SACRAMENTO, Calif. — Former Mexican Mafia leader Rene “Boxer” Enriquez has helped law enforcement for years, hasn’t been disciplined in a decade and had support for his parole request from federal and state agencies and the corrections system itself.

That wasn’t enough for Gov. Jerry Brown.

The California governor blocked Enriquez’s release from prison late Friday, citing the 52-year-old inmate’s violent criminal past, nearly two decades as a top gang leader and his “shallow understanding” of his own actions.

While on parole in 1989, for example, Enriquez ordered a hit on a woman he suspected of shorting the gang on drug profits. A week later, he injected a fellow Mexican Mafia member with a near-fatal dose of heroin and then shot the man five times in the head.

He also has convictions for burglary, forcible rape and more than 20 counts of armed robbery.

“Mr. Enriquez presents a rather shallow understanding of how he came to perpetuate so many violent crimes,” Brown wrote in a 3-page decision, adding that Enriquez’s explanation that he was swayed by drug use and his need for acceptance didn’t ring true.

“His claim that he was involved in the gang for ‘survival’ minimizes his deliberate commitment to the Mexican Mafia and the depth of his participation,” Brown wrote.

Enriquez has been in prison since 1993 serving a sentence of 20 years-to life in prison.

He drew attention last month when elite Los Angeles Police Department officers cleared a downtown Los Angeles building so Enriquez could speak to a gathering of police chiefs and business leaders about a prison gang that has evolved into a transnational criminal enterprise.

The Los Angeles District Attorney’s Office opposed the parole request, although Enriquez had letters of support from the FBI; several deputy district attorneys; a deputy state attorney general; three assistant U.S. Attorneys; and several officers from local forces and the California Department of Corrections and Rehabilitation, according to the transcript.

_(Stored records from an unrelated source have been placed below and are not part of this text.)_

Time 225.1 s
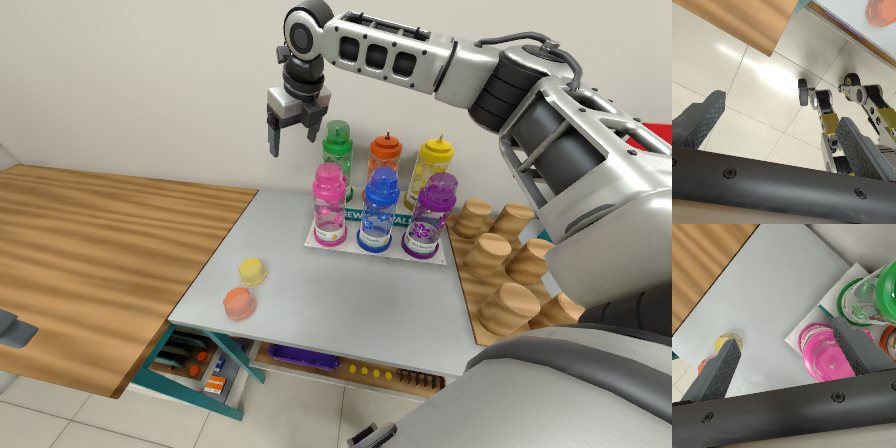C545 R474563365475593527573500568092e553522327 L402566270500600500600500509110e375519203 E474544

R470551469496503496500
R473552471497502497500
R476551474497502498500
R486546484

His brazenness was demonstrated in 1991, when he and another man slipped their handcuffs and assaulted Mexican Mafia leader Salvador “Mon” Buenrostro at a lawyers’ interview room in the Los Angeles County Jail. They stabbed him 26 times, but Buenrostro survived.

Enriquez testified that he was dragged into a gang at the age of 12 or 13, when members of a Los Angeles street gang beat him behind a gas station as an initiation. He joined the Mexican Mafia during his first stint in prison.